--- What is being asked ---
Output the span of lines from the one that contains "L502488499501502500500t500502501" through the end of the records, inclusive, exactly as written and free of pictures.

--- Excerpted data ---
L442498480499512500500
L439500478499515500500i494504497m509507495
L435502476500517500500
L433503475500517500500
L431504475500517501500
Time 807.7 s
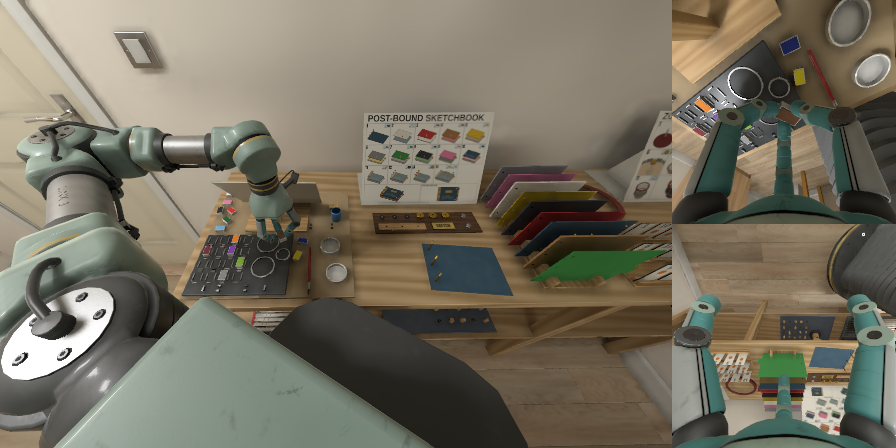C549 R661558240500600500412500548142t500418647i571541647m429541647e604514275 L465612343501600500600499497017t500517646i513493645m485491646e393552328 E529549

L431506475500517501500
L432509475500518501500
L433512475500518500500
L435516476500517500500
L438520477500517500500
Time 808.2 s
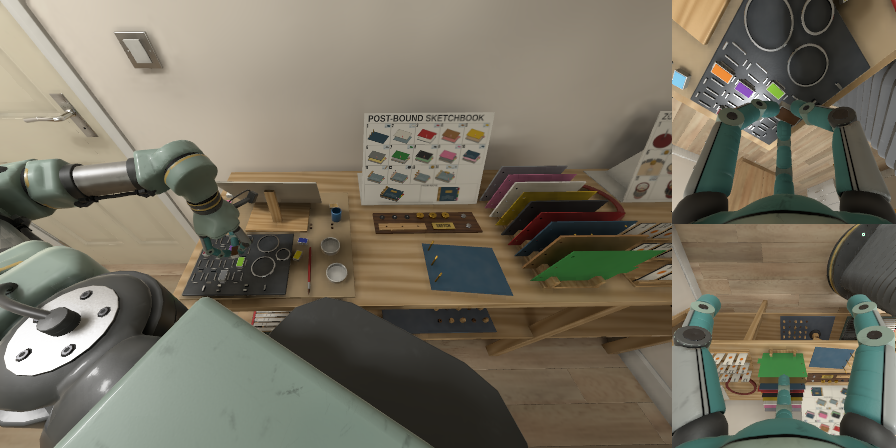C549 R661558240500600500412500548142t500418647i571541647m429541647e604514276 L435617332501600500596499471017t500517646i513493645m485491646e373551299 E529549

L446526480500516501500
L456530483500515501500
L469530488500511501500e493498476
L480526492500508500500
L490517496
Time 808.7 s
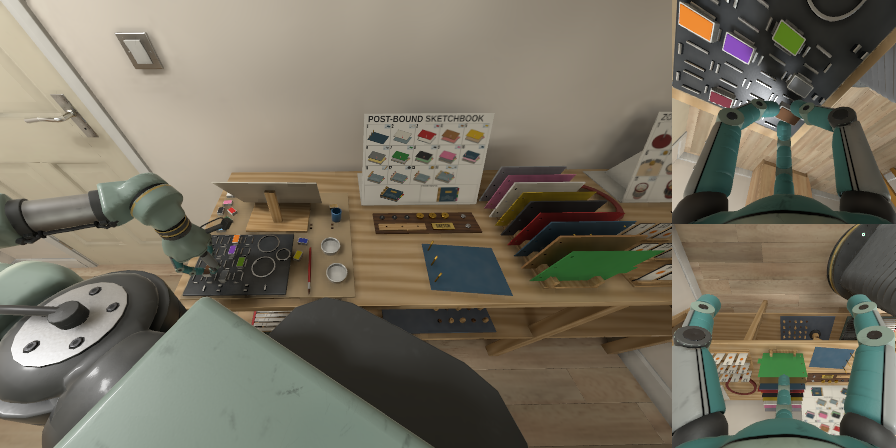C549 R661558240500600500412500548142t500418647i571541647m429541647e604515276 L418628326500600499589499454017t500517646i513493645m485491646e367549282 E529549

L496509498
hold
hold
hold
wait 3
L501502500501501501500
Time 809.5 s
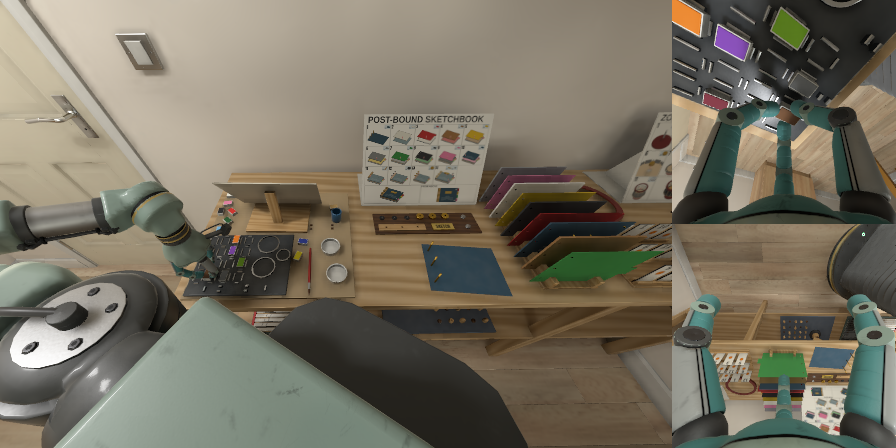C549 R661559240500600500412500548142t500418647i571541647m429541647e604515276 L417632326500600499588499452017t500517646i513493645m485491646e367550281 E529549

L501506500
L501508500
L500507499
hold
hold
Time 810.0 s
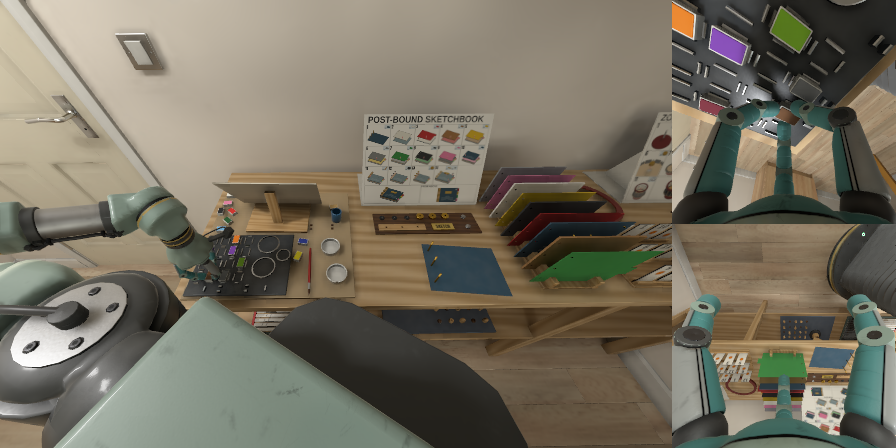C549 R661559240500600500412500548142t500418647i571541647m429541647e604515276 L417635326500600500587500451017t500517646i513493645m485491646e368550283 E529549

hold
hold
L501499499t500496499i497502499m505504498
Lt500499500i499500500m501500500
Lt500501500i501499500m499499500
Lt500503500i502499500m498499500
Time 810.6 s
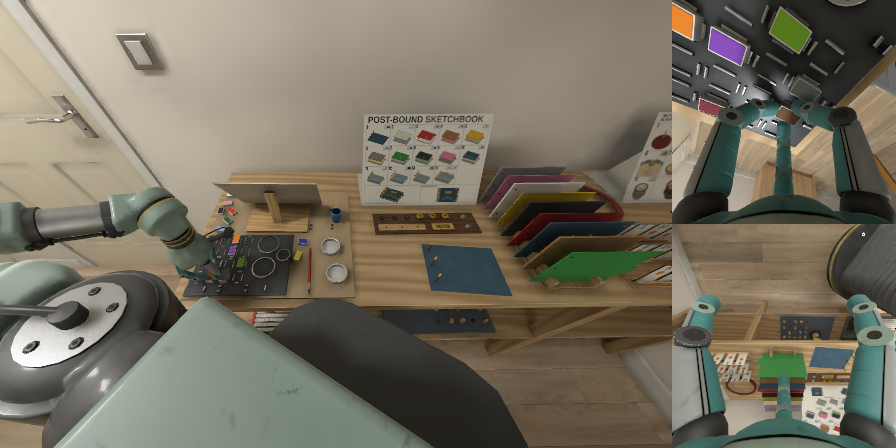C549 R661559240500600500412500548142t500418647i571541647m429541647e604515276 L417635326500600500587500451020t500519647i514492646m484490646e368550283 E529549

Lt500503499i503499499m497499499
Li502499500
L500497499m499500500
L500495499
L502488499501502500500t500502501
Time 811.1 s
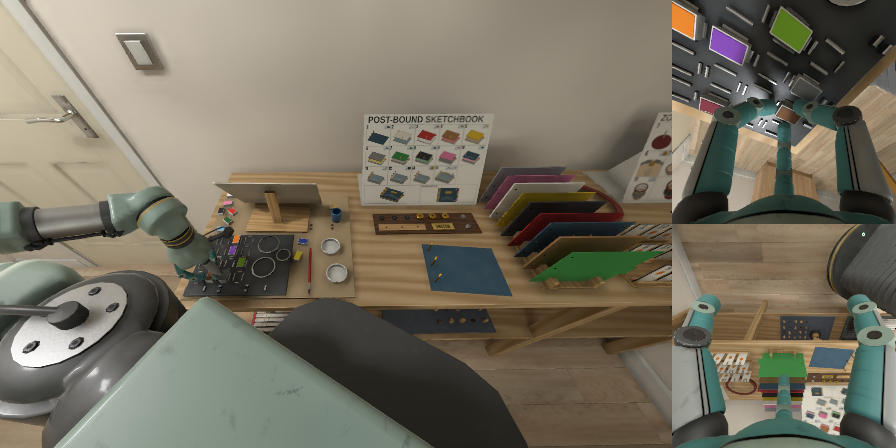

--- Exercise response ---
L502488499501502500500t500502501
Time 811.1 s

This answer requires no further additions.